Jez was looking interested. Maybe, Sophie thought, if he thinks I’m famous, he won’t hurt me. Leaning forward slowly, she said, “This sounds boring, doesn’t it?” and pressed a couple of buttons on the car’s state-of-the-art radio.
“You’re a model?” He sounded impressed. “I’ve never been to London. What’s it like?”
“Big and dirty. Around here’s much nicer. You can disappear in London.” Sophie, suddenly inspired, said, “You could disappear. Look, never mind keeping me as a hostage and bargaining your way out of this. Just drop me off here, zip up the motorway, dump the car, and lose yourself.” She felt in her jacket pocket. “I can even give you money for gas—”
“Jesus,” Jez sneered.
“You’re thick.”
Sophie’s shoulders drooped. “Sorry. I thought it was a good idea.”
“Well, you would, wouldn’t you?” Abruptly, his mood had changed. “You’re thick. A dumb tart.”
Elton John had been playing on the radio. Now, as the final poignant bars of the song died away, Sophie heard her mother’s voice.
“Lovely, lovely,” Cass sighed. “Goodness, isn’t that enough to cheer up the most miserable old day? And now, speaking of miserable old days, here’s Tom Archer with the weather.”
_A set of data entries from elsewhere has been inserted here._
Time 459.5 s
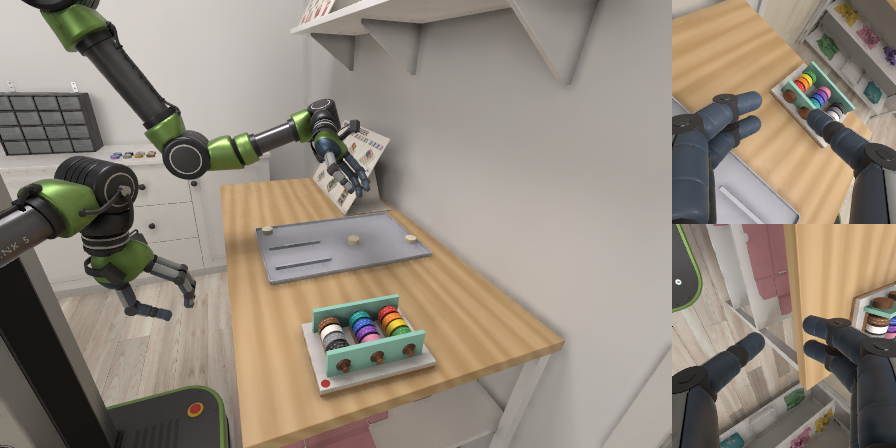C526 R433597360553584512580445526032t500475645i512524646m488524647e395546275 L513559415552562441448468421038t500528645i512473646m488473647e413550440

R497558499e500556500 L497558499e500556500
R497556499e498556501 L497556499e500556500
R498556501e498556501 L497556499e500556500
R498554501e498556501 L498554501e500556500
Sophie couldn’t help it. Her eyes filled with hot tears.
“What are you listening to that crap for?” Jez said rudely.
“It’s not crap,” whispered Sophie. “It’s my mum.”
* * *
Keeping the knife pressed against the small of her back beneath her denim jacket, Jez marched Sophie into the house.
“It’s nice.” Over her tears now, though black mascara still marked her cheeks, Sophie gazed around the small but well-maintained cottage.
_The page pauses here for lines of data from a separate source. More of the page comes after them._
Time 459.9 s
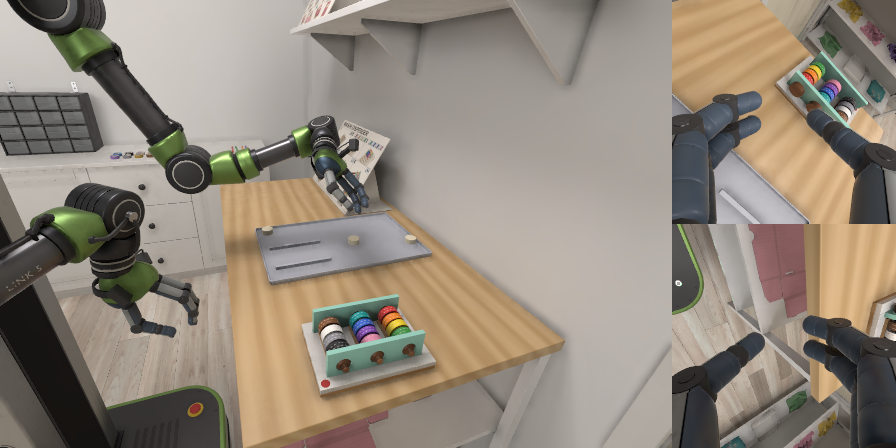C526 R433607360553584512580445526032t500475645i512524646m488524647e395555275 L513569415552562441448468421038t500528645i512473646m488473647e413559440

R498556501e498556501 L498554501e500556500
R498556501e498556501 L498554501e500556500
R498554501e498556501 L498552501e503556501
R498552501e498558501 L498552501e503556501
Jez and Brenda had moved in here as newlyweds three years ago. Yellow-and-white Laura Ashley curtains hung at the windows. A blue-and-yellow kitchen opened out onto a small sitting room. On the floor in front of the television lay a smashed glass, a buckled brass photo frame, and a crumpled photograph of the happy couple on their wedding day.
“My dad went off with another woman,” said Sophie. “Mum ripped up a few photos too. She said it made her feel better. Oh please, there’s no need to tie me up.” Stifling terror, she shook her head. “I won’t run away, promise. Look, at least let me sweep up this glass. Then maybe I could cook us something to eat. You must be starving by now.”
“OK.” Jez, seeing the sense in this, chucked the rope back into the cupboard under the stairs. Then he shot her a warning look. “But don’t try and escape. I’ve got a gun as well as a knife.”
“And locks on every window,” Sophie reminded him. “So how could I get out anyway?”